A Lightweight Public Transport Stops API as a Data Engineering Laboratory
This working paper investigates how a lightweight, read-only API built on top of open public transport data can function as a practical laboratory for data engineering, spatial querying, and applied analytics. Rather than focusing on performance optimization or production-grade guarantees, the study explores how minimal architectural choices—Parquet snapshots, in-process SQL engines, and simple HTTP interfaces—can enable meaningful experimentation and learning.
The work examines a thin JSON/HTTP wrapper around Auckland Transport’s bus stop dataset, designed to support exploratory use cases such as spatial proximity analysis, pagination, and identifier-based lookup. The goal is not to propose a generalized solution for geospatial APIs, but to reflect on the trade-offs involved in deliberately constrained systems intended for research, teaching, and prototyping.
This paper is exploratory and conceptual in nature, grounded in an applied implementation. It does not claim completeness, operational robustness, or external validity beyond its context. As a working paper, it presents observations, design decisions, and open questions that emerge from the implementation, rather than finalized results or prescriptive architectures. The intent is to invite reflection on how small, well-scoped data services can act as educational and experimental tools within the broader data engineering ecosystem.
General Information
Motivation
Modern data engineering discourse often centers on large-scale, production-ready platforms, which can obscure the value of smaller, intentionally limited systems. The motivation behind this investigation is to understand how a simple API, built on open data and modest infrastructure, can still support meaningful experimentation with data access patterns, spatial queries, and system design.
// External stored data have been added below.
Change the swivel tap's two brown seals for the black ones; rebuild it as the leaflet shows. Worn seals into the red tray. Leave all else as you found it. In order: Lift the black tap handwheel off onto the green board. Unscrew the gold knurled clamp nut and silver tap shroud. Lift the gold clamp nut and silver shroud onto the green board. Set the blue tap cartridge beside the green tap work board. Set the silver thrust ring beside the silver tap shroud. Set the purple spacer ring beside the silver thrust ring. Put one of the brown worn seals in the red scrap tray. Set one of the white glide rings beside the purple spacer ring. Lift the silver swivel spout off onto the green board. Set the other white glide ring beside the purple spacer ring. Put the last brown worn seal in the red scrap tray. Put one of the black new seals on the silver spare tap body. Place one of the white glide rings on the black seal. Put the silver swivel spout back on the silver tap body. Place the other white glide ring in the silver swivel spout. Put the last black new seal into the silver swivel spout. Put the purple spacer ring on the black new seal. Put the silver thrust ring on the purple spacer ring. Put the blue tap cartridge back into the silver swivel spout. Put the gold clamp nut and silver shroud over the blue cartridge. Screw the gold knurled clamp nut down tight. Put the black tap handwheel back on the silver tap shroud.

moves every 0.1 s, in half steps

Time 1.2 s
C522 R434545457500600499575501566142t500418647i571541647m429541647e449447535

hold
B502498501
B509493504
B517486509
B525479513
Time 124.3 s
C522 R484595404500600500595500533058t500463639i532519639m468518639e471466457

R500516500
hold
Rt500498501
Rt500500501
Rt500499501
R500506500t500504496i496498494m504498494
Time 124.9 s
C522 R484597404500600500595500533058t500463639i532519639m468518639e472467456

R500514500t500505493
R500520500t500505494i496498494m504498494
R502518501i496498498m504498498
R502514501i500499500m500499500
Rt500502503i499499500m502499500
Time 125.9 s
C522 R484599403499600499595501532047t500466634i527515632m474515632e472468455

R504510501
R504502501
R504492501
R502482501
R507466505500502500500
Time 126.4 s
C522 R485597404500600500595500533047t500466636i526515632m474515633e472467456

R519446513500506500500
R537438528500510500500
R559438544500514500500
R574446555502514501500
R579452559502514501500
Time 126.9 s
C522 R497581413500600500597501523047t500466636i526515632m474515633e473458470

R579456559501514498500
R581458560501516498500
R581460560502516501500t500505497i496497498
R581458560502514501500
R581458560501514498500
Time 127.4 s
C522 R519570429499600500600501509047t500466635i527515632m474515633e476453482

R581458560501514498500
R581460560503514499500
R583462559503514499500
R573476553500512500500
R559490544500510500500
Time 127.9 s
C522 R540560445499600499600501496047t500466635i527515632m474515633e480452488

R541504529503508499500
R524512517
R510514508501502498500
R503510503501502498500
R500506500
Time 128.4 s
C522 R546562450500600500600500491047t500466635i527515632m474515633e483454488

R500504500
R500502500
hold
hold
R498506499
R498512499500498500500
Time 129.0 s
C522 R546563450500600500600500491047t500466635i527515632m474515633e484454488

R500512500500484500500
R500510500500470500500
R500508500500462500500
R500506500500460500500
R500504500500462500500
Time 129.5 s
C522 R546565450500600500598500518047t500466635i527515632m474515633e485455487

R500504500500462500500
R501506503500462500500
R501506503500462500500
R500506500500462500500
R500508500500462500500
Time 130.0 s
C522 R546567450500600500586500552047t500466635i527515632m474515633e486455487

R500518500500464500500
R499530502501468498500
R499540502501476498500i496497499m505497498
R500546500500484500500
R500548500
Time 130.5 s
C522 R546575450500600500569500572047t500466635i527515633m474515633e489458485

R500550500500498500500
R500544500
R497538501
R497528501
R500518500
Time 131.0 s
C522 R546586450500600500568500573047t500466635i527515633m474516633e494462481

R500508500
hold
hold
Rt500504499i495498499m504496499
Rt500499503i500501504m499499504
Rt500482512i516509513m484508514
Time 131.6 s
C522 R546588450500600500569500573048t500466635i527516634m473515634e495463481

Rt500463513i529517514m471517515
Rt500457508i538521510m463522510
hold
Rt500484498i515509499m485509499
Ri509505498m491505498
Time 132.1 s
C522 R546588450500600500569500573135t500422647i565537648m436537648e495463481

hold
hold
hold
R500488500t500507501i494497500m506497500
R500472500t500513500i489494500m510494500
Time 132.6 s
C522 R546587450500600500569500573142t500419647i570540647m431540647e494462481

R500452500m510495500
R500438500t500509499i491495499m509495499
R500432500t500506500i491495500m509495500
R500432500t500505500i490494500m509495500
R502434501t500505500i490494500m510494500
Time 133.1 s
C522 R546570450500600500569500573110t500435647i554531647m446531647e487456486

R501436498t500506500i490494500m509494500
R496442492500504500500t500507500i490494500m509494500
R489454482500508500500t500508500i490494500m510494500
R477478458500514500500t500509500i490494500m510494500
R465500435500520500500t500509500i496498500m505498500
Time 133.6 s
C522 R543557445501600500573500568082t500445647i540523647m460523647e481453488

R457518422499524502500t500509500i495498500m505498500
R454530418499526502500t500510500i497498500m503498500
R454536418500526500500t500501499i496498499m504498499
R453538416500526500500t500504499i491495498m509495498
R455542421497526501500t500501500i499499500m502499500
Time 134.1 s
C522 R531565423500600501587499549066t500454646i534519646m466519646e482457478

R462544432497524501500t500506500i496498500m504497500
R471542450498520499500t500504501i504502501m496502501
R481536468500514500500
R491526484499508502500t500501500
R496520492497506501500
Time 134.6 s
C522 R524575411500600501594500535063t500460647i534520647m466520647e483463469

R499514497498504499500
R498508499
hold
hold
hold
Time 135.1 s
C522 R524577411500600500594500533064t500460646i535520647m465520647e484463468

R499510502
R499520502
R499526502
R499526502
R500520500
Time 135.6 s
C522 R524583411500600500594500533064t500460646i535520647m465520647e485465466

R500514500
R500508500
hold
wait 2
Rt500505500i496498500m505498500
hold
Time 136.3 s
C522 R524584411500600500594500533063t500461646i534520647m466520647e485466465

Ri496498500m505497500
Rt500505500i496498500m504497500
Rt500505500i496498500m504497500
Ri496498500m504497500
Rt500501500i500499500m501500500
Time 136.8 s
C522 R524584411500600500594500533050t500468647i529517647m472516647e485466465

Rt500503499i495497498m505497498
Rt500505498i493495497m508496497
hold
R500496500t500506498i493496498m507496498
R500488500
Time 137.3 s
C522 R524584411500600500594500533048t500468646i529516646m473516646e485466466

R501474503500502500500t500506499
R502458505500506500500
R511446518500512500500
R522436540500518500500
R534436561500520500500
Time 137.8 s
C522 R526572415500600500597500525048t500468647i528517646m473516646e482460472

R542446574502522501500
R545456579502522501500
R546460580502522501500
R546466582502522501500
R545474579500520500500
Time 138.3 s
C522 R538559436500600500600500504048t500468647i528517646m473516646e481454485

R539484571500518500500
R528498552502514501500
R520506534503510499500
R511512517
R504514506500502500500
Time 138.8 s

The Auckland Bus Stops API was conceived as a public utility rather than a commercial or mission-critical service. Its purpose is to lower the barrier to entry for working with real-world transport data while maintaining transparency about its limitations.
Scope and assumptions
This work focuses exclusively on stop-level public transport data derived from a GTFS-based snapshot. It assumes periodic, but not guaranteed, data freshness and operates under the assumption that users are engaging with the API for learning, research, or prototyping purposes. Performance, availability, and strict correctness guarantees are explicitly out of scope.
Non-goals
This paper does not aim to design a full GTFS API, a real-time transport service, or a comprehensive GIS platform. Route planning, timetables, live vehicle tracking, and high-precision geospatial calculations are intentionally excluded. The system is not evaluated against production SLAs or scalability benchmarks.
Status of the investigation
The implementation is considered experimental and exploratory. Design choices are subject to change, and the findings presented here reflect the current state of the system rather than a finalized architecture.